YouTube today announced its new marketplace, Creator Music, is now fully open to all YouTube Partner Program participants in the U.S. First announced last September, the online destination offers a large catalog of songs that creators can browse, search through, and purchase where the terms of the music rights are spelled out in plain language, so creators can understand the costs involved. In addition to being able to purchase licenses, creators are also able to choose tracks offering revenue-sharing options where both creators and the rights holders earn money from the music’s use.
As the company explained last year, the issues around music rights have been a longtime pain point for creators.
When a creator today uses a song they don’t own, they end up having to give away all the ad revenue on their video to the music license holder. That means commercial music is often not used in YouTube videos, which hurts creators, their fans, as well as artists and songwriters.

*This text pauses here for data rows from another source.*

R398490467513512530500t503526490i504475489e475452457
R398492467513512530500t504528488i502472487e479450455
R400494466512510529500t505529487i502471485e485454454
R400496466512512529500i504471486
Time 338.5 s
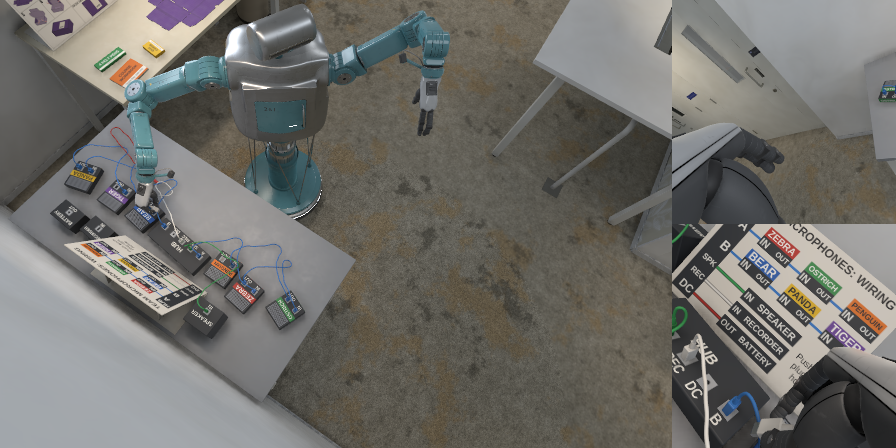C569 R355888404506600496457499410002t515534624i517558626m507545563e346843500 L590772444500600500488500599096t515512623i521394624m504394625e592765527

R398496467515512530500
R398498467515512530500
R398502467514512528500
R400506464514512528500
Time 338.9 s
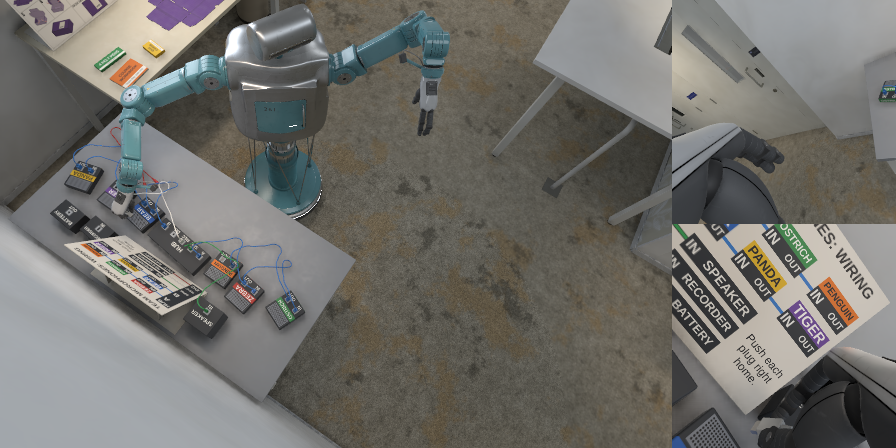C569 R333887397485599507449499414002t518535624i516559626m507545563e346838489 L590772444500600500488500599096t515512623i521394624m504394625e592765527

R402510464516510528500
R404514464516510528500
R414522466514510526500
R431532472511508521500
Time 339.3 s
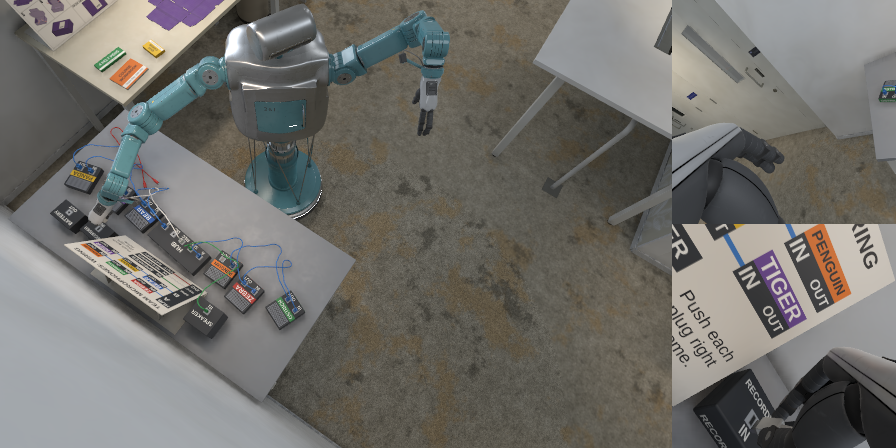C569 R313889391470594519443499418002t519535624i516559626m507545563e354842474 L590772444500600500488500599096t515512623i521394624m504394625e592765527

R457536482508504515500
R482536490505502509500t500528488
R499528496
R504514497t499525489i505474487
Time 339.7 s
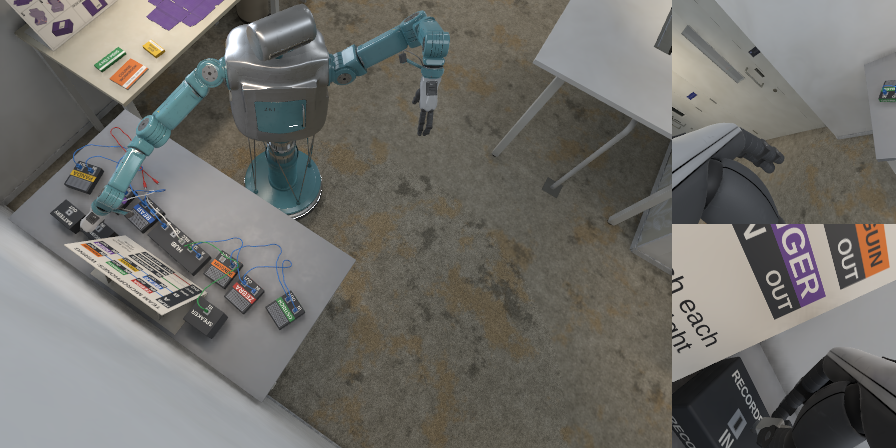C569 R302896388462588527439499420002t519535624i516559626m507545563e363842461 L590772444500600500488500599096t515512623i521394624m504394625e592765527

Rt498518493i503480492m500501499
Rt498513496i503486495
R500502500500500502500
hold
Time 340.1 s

With the launch of Creator Music, the idea is to simplify the process of licensing popular music. Through an online dashboard, creators can search for songs they have in mind or browse by collections, genres, or moods, then view the associated licensing costs. In addition, creators can search for tracks based on a budget they have set for their project.
When they find an eligible track, creators can choose to either buy a license after reviewing the terms or opt into a rev share agreement. With the former, creators can check out and immediately download the song to add to their video while editing. If they don’t want to pay an upfront cost for the music’s use, they can choose a track with the rev share option instead.
This type of marketplace could benefit larger creators who more precisely want to control the costs associated with their productions, as well as smaller creators who haven’t historically been able to afford commercial music in their videos.
The new service doesn’t replace YouTube’s existing Audio Library of free tracks, however; it just provides another option. To continue to view free songs, including those from the Audio Library, creators can set the price filter to “$0” when searching across Creator Music.
As YouTube now increasingly competes with TikTok on short-form video, the need for better backing tracks for creators’ long-form video content has grown. TikTok’s embrace of popular music has led to the video app having a heavy influence over the Billboard charts and the top charts in streaming apps, as viral videos prompt more streams and music downloads. More recently, TikTok has been rumored to be expanding its own streaming music service as well — another market where YouTube operates. And as TikTok lengthens the max time for its videos, inching into YouTube territory, the Google-owned video site needed to remain competitive.
Of course, YouTube already offers popular music for use on Shorts through its Shorts Music Library, but many of those same songs wouldn’t have been viable for use on YouTube itself until now because of their associated costs and rights.
At launch, YouTube said it was working with indie partners, including Empire, Believe, Downtown, and Merlin. It hasn’t officially announced any partnerships with the majors at this time, but told us there are now 100 labels involved.
The Creator Music project was introduced last fall alongside other larger YouTube initiatives, including its plan to monetize Shorts and revamp its Partner Program to include a new Shorts-specific threshold of 1,000 subscribers and 10 million Shorts views over 90 days.
While Creator Music was gradually launched to YPP creators in the U.S., the company says it’s now fully available to that group. YouTube says it aims to bring the service to more countries over time and expand the music options for non-YPP creators as well.